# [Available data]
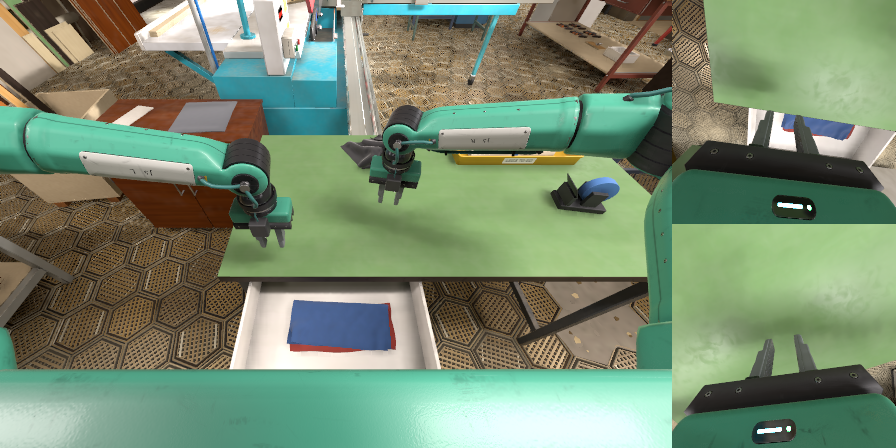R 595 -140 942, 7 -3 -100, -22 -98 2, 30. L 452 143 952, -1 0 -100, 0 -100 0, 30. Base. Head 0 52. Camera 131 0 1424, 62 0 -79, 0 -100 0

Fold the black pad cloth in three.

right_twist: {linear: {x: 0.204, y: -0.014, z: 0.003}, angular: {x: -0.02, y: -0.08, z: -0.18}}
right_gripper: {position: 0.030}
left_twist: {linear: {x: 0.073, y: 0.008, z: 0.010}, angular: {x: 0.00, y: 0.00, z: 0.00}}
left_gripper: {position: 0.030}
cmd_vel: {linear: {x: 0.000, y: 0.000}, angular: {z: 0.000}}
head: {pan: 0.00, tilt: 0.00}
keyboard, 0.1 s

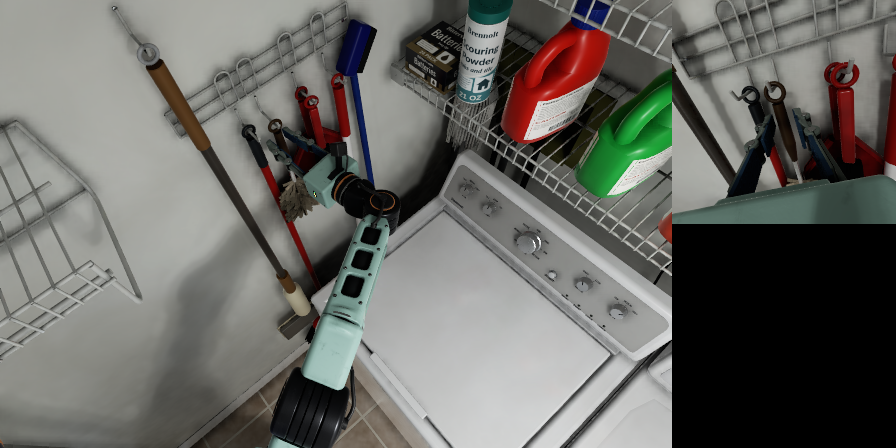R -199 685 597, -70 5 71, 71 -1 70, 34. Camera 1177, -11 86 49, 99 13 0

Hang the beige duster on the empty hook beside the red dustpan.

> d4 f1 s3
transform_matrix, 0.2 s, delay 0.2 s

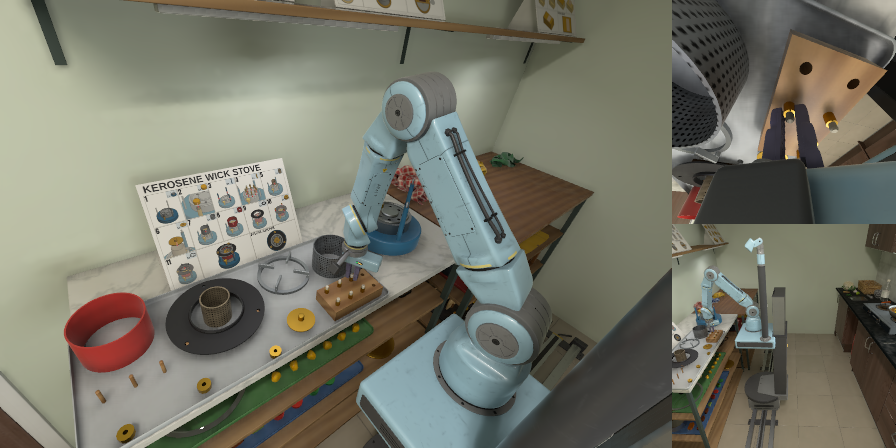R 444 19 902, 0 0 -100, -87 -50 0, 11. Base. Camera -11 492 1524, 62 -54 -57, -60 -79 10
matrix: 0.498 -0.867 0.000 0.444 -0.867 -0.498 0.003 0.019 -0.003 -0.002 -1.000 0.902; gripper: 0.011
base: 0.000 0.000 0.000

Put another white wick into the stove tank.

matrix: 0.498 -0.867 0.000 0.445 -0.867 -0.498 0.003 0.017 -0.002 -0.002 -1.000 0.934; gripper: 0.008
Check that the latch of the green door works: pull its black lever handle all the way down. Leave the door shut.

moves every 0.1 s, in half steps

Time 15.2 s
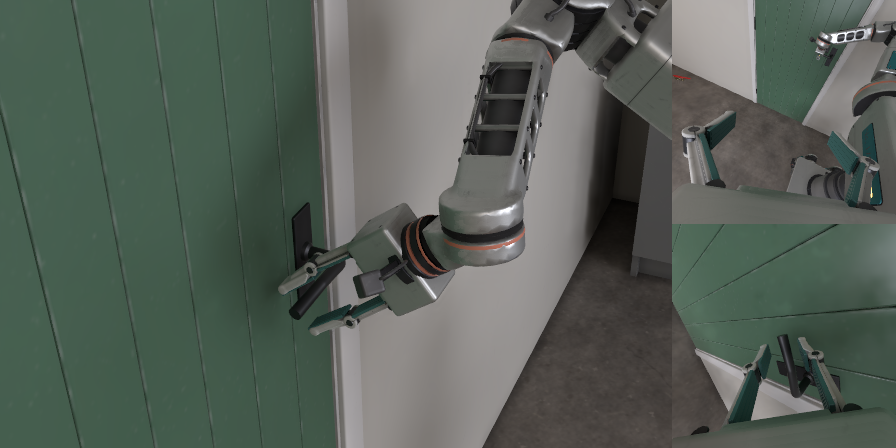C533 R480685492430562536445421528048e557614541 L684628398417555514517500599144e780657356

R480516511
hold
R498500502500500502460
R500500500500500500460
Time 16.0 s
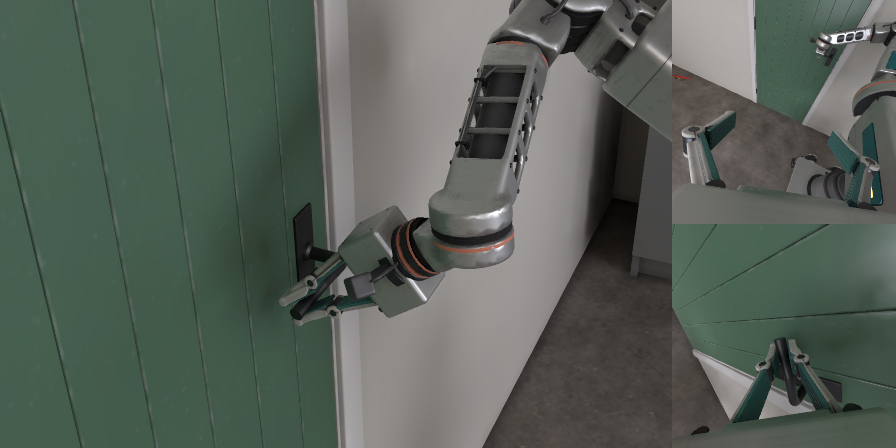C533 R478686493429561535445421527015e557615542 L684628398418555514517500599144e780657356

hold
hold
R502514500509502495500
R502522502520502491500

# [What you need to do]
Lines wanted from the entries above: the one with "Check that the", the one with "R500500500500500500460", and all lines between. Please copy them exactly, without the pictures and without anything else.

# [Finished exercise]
Check that the latch of the green door works: pull its black lever handle all the way down. Leave the door shut.

moves every 0.1 s, in half steps

Time 15.2 s
C533 R480685492430562536445421528048e557614541 L684628398417555514517500599144e780657356

R480516511
hold
R498500502500500502460
R500500500500500500460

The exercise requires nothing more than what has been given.